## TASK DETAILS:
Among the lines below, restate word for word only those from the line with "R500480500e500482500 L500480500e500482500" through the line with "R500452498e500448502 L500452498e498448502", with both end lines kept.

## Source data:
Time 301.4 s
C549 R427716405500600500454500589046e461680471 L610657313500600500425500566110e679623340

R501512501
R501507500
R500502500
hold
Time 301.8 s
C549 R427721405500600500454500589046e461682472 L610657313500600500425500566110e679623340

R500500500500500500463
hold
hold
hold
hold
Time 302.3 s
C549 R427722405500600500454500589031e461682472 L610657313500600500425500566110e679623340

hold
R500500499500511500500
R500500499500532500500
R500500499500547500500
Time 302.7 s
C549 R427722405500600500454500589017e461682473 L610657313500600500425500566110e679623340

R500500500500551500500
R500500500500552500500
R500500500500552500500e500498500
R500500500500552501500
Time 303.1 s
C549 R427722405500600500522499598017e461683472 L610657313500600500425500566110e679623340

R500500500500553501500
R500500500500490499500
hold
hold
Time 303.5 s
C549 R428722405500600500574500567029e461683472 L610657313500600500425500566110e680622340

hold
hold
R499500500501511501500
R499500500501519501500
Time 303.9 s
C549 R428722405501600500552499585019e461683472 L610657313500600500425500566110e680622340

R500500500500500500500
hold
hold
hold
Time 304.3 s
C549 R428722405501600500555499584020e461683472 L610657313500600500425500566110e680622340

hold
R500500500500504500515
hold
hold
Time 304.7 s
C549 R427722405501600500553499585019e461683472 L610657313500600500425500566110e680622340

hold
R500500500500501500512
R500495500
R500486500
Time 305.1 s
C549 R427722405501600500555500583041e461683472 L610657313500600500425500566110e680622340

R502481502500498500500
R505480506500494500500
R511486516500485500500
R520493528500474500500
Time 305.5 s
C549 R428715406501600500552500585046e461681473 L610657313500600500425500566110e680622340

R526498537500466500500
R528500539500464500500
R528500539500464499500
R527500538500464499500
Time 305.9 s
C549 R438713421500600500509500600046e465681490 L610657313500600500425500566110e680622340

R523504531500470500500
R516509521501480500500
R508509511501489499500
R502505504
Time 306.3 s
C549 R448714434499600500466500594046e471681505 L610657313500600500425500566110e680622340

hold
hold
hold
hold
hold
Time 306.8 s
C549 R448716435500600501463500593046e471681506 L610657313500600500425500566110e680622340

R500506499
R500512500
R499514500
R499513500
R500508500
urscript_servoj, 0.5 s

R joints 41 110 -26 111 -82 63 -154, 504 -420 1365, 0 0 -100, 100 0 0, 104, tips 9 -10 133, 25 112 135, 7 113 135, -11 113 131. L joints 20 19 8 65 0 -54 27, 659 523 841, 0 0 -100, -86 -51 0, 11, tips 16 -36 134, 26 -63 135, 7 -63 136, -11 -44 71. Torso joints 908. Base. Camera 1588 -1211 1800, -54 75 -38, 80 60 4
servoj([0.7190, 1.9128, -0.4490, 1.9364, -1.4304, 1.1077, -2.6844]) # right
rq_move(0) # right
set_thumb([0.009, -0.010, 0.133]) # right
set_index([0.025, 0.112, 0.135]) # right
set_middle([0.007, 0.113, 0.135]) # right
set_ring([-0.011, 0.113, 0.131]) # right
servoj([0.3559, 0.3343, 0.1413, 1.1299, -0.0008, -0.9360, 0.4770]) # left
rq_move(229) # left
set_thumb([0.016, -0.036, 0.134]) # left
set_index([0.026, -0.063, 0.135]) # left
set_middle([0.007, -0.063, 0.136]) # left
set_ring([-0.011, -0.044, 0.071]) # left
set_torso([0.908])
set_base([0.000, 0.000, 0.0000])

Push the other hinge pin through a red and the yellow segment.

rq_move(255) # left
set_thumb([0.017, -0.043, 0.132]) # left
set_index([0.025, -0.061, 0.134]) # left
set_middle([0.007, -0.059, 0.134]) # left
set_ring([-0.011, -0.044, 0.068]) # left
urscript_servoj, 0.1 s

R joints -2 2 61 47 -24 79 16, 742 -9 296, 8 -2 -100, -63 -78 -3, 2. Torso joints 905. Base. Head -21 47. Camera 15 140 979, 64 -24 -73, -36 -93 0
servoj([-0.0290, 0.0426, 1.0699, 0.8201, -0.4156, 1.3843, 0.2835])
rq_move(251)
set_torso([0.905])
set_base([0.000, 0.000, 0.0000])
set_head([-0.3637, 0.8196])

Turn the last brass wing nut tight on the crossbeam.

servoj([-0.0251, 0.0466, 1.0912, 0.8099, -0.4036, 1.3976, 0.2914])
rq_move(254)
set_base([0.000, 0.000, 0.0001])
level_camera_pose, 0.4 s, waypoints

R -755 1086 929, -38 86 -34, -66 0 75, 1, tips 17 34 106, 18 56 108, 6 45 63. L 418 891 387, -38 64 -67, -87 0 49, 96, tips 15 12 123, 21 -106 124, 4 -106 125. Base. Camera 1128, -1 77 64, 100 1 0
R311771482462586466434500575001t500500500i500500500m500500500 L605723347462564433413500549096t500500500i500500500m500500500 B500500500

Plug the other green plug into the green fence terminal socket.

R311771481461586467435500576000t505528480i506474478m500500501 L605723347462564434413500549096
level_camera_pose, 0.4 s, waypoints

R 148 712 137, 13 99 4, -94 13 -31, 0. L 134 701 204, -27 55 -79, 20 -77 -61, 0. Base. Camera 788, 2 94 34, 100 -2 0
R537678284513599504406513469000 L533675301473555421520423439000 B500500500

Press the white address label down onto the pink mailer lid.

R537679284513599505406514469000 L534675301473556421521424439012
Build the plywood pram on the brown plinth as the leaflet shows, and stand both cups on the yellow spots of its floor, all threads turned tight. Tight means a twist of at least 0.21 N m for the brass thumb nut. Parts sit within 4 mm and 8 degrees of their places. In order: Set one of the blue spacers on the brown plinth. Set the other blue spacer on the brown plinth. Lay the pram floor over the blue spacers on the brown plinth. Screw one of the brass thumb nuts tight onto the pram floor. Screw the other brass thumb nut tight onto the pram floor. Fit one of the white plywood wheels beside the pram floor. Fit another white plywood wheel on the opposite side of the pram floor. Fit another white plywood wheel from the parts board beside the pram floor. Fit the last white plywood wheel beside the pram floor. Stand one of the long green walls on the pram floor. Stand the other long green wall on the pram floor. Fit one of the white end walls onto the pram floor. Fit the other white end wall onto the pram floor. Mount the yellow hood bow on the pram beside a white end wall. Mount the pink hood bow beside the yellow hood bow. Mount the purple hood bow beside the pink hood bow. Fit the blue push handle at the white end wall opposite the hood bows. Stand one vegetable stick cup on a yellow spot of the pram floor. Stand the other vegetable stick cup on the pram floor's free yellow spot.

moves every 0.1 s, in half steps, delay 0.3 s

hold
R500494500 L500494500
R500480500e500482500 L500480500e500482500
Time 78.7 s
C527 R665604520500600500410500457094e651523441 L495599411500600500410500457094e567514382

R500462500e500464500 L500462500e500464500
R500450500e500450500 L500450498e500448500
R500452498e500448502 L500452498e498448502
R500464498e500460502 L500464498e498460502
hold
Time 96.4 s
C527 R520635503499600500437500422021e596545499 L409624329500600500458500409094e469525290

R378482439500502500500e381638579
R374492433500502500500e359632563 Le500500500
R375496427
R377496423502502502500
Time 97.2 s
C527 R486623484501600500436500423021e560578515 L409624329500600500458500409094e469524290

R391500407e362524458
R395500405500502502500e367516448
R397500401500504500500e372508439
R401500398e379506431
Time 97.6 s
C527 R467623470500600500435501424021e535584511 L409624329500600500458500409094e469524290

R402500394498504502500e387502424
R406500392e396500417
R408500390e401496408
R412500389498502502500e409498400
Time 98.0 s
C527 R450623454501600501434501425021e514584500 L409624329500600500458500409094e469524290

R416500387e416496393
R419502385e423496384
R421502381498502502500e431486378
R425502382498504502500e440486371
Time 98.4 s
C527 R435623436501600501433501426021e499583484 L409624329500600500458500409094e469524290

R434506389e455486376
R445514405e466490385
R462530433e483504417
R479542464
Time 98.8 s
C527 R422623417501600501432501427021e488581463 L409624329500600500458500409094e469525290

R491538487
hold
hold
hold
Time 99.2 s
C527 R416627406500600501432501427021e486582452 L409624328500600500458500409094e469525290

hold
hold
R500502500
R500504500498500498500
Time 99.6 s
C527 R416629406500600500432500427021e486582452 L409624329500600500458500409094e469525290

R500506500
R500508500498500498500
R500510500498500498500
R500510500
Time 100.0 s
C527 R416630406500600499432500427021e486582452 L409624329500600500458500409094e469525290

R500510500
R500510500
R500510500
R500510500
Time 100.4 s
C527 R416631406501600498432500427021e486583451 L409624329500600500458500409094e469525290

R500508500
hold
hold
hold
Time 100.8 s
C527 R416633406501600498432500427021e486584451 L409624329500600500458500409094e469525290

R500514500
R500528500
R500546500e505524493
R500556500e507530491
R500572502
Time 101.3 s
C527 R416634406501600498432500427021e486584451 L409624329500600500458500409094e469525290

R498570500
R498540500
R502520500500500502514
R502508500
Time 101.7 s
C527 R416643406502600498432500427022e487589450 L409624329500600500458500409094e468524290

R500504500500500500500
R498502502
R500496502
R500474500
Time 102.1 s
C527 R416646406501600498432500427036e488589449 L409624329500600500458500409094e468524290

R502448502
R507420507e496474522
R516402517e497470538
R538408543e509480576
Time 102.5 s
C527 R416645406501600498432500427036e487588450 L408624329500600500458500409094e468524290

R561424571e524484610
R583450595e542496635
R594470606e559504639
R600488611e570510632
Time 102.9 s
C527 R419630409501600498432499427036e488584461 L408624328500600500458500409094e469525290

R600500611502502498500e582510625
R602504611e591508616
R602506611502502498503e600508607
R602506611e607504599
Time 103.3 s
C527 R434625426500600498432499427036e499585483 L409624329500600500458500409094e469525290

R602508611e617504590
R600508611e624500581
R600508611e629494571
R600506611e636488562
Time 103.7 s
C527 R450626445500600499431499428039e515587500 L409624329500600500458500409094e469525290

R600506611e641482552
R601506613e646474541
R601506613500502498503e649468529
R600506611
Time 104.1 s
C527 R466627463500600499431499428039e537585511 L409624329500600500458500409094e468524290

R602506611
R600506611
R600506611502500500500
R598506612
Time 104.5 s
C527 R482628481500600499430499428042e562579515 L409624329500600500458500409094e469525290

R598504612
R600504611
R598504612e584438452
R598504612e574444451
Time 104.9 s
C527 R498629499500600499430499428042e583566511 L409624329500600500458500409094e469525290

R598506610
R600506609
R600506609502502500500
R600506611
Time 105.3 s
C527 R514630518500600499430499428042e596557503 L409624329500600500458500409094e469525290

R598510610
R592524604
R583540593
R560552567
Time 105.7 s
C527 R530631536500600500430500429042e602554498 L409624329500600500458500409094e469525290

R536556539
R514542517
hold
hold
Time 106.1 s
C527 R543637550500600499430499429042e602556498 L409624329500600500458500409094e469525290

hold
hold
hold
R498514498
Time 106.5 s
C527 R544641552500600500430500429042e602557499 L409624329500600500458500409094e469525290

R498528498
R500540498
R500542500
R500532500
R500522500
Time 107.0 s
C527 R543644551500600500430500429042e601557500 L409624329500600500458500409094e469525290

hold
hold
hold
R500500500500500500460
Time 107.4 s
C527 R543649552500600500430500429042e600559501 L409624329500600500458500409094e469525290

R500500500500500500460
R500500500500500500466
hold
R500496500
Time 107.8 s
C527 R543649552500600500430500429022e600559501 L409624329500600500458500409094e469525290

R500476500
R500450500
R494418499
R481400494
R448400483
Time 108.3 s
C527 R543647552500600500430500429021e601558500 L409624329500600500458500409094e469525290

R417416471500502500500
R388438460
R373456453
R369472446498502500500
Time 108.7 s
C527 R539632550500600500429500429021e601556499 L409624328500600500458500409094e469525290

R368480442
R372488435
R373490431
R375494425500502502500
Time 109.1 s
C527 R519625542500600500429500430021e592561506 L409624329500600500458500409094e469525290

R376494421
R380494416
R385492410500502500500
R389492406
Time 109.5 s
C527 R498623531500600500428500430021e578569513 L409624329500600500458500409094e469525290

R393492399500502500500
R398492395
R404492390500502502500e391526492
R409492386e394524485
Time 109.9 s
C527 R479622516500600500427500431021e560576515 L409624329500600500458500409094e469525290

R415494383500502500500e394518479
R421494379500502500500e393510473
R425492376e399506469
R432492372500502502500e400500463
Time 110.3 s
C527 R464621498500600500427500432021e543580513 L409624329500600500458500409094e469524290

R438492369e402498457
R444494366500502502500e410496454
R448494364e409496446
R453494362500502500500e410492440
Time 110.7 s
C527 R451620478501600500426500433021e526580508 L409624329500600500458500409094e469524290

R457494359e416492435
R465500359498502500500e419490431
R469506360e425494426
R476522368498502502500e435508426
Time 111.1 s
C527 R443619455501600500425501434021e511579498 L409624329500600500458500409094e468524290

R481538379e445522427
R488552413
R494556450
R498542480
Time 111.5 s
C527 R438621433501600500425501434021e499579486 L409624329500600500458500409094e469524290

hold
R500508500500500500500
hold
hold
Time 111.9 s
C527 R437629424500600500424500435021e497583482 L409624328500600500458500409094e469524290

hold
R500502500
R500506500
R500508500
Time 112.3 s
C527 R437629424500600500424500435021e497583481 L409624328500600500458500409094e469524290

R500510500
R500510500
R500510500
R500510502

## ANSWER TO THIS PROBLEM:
R500480500e500482500 L500480500e500482500
Time 78.7 s
C527 R665604520500600500410500457094e651523441 L495599411500600500410500457094e567514382

R500462500e500464500 L500462500e500464500
R500450500e500450500 L500450498e500448500
R500452498e500448502 L500452498e498448502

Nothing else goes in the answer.